Les biomarqueurs identifiés dans la maladie d’Alzheimer (MA) sont présents plusieurs années avant l’apparition des premiers symptômes. D’où l’idée que leur positivité permette d’identifier la maladie chez des gens âgés normaux. « Si les biomarqueurs sont négatifs, il est certain que les sujets n’auront pas la maladie. S’ils sont positifs, on ne sait pas encore. Les lésions nécessaires sont-elles suffisantes au développement de la MA ? C’est toute la question. Si tel est le cas, au bout de combien de temps, la MA devient-elle symptomatique ? 6 mois, 5 ans, 20 ans ? ».
Le poids des facteurs de risque
À ces interrogations, l’étude observationnelle INSIGHT menée à la Pitié Salpêtrière devrait apporter des réponses. « La cohorte comporte 321 sujets normaux âgés de plus de 70 ans qui ont accepté de subir toute une batterie d’examens sur un suivi de 5 ans », explique le Pr Dubois. Parmi eux, 88 sujets (27 %) présentent des lésions amyloïdes au PET scan (Amyloïd PET). « Déjà, les données sont éclairantes. À 1an1/2 de suivi, seulement deux sujets sur les 88 ont développé des symptômes. Ce qui suggère que les études cliniques doivent avoir de très grands effectifs soit prévoir un suivi très long ».

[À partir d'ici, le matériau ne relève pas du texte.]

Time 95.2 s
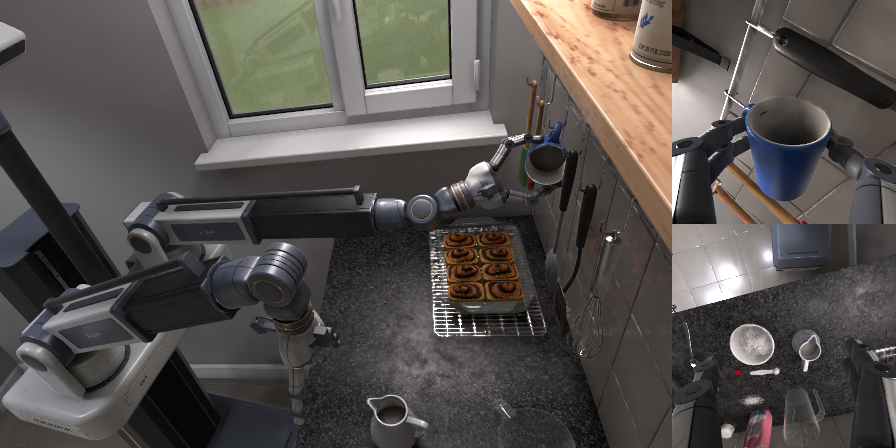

Sans compter que certains facteurs de risque influencent le cours de la maladie. Mais dans quelle mesure ? L’âge, bien sûr, est un facteur de risque majeur. Quant au statut pour le gène APOE 4, « c’est le principal facteur de risque génétique de progression vers une MA clinique », précisent les recommandations. Un tiers des démences liées à la MA serait attribuable à des facteurs de risque modifiables (obésité, dépression, hypertension artérielle, obésité, diabète, sédentarité, tabagisme, faible niveau d’éducation). Tandis que certains modes de vie (régime alimentaire, activité physique, entraînement intellectuel, lien social) seraient protecteurs.

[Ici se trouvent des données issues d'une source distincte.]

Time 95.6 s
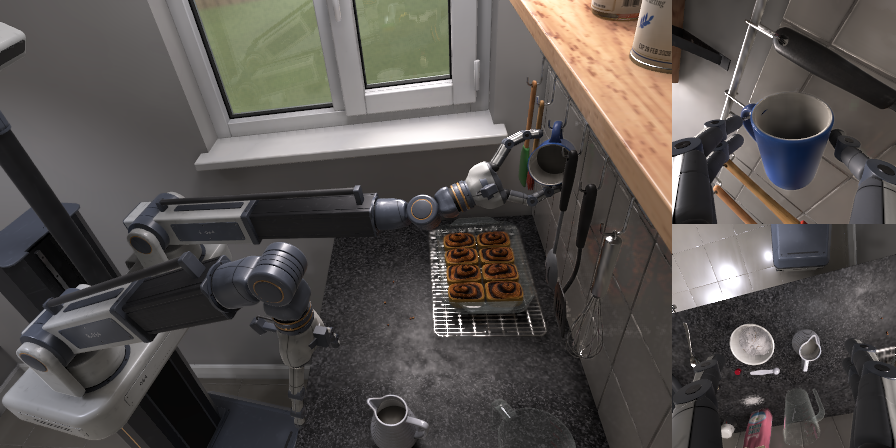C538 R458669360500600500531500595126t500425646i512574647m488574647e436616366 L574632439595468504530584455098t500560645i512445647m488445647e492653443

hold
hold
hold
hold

Le champ de réflexion est vaste. « Il faudrait travailler sur des outils intermédiaires, comme des marqueurs sanguins, explique le Pr Dubois. On a besoin de biomarqueurs pronostiques, aujourd’hui les efforts se portent sur la neurogranine (neurogranin), un marqueur de perte synaptique ».
Le neurologue parisien a pour projet d’ouvrir à la Pitié-Salpêtrière un centre de recherche dédié à la thématique du stade préclinique de la MA. « Des repères clairs sont nécessaires, insiste-t-il. Le stade préclinique pose des questions éthiques et sociétales ».